- AWAY has an average dollar-volume (as measured by average daily share volume multiplied by share price) of $30.5 million.
- AWAY has traded 451,854 shares today.
- AWAY traded in a range 223.2% of the normal price range with a price range of $1.89.
- AWAY traded above its daily resistance level (quality: 48 days, meaning that the stock is crossing a resistance level set by the last 48 calendar days. The resistance price is defined by the Price - $0.01 at the time of the signal).
Stocks matching the 'Barbarian at the Gate' criteria are worthwhile stocks to watch for a variety of factors including historical back testing and volatility. Trade-Ideas targets these opportunities because the stock is exhibiting an unusual behavior while displaying positive price action. In this case, the stock crossed an important inflection point; namely, 'resistance' while at the same time the range of the stock's movement in price is more than twice its normal size. This large range foreshadows a possible continuation as the stock moves higher. EXCLUSIVE OFFER: Get the inside scoop on opportunities in AWAY with the Ticky from Trade-Ideas. See the FREE profile for AWAY NOW at Trade-Ideas More details on AWAY: HomeAway, Inc., together with its subsidiaries, operates an online vacation rental property marketplace that enables property owners and managers to market properties for rental to vacation travelers. AWAY has a PE ratio of 193.5. Currently there are 8 analysts that rate HomeAway a buy, no analysts rate it a sell, and 6 rate it a hold. The average volume for HomeAway has been 1.2 million shares per day over the past 30 days. HomeAway has a market cap of $3.1 billion and is part of the technology sector and internet industry. The stock has a beta of 0.89 and a short float of 8% with 8.31 days to cover. Shares are down 19.2% year-to-date as of the close of trading on Tuesday. STOCKS TO BUY: TheStreet Quant Ratings has identified a handful of stocks that can potentially TRIPLE in the next 12 months. Learn more. TheStreetRatings.com Analysis: TheStreet Quant Ratings rates HomeAway as a hold. The company's strengths can be seen in multiple areas, such as its robust revenue growth, expanding profit margins and good cash flow from operations. However, as a counter to these strengths, we also find weaknesses including deteriorating net income and disappointing return on equity. Highlights from the ratings report include:
- The revenue growth came in higher than the industry average of 7.3%. Since the same quarter one year prior, revenues rose by 31.9%. This growth in revenue does not appear to have trickled down to the company's bottom line, displayed by a decline in earnings per share.
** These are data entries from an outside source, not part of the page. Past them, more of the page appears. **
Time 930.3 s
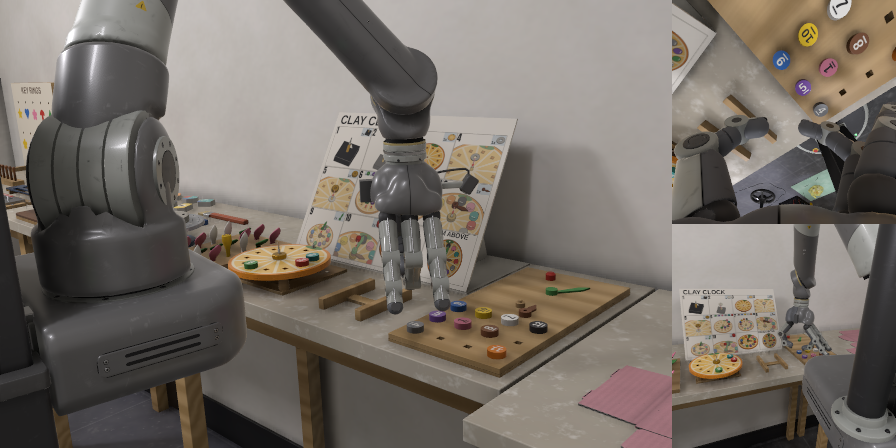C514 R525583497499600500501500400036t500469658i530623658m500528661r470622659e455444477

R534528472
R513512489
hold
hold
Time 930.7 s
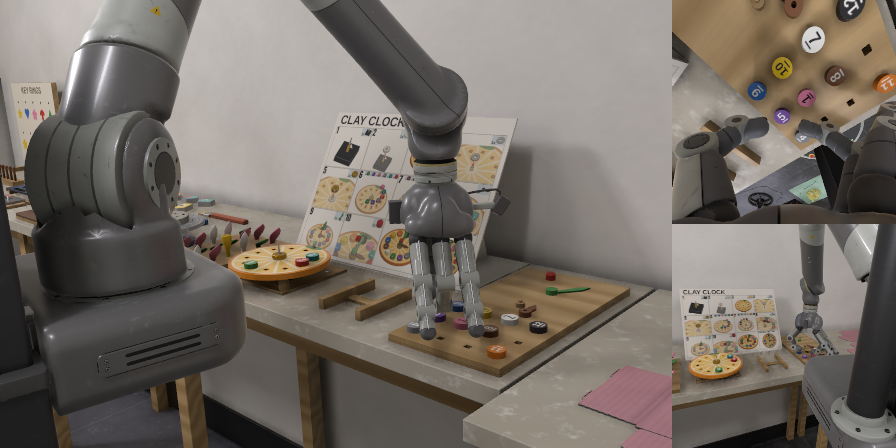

- The gross profit margin for HOMEAWAY INC is currently very high, coming in at 85.79%. It has increased from the same quarter the previous year. Along with this, the net profit margin of 3.38% is above that of the industry average.
- Despite currently having a low debt-to-equity ratio of 0.33, it is higher than that of the industry average, inferring that management of debt levels may need to be evaluated further. Even though the debt-to-equity ratio shows mixed results, the company's quick ratio of 3.28 is very high and demonstrates very strong liquidity.
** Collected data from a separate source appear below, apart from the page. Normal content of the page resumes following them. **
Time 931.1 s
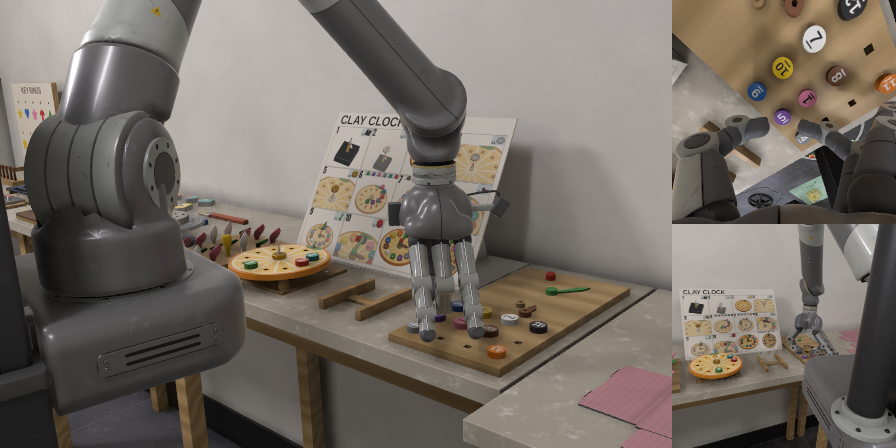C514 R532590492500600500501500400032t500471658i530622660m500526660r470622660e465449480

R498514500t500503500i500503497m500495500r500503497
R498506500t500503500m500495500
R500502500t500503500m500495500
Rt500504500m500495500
- The company, on the basis of change in net income from the same quarter one year ago, has significantly underperformed when compared to that of the S&P 500 and the Internet & Catalog Retail industry. The net income has significantly decreased by 29.3% when compared to the same quarter one year ago, falling from $5.47 million to $3.87 million.
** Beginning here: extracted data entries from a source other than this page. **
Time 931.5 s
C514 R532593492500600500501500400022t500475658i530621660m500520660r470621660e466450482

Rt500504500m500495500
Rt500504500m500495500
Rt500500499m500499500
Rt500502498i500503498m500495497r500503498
- The company's current return on equity has slightly decreased from the same quarter one year prior. This implies a minor weakness in the organization. Compared to other companies in the Internet & Catalog Retail industry and the overall market, HOMEAWAY INC's return on equity significantly trails that of both the industry average and the S&P 500.
- You can view the full HomeAway Ratings Report.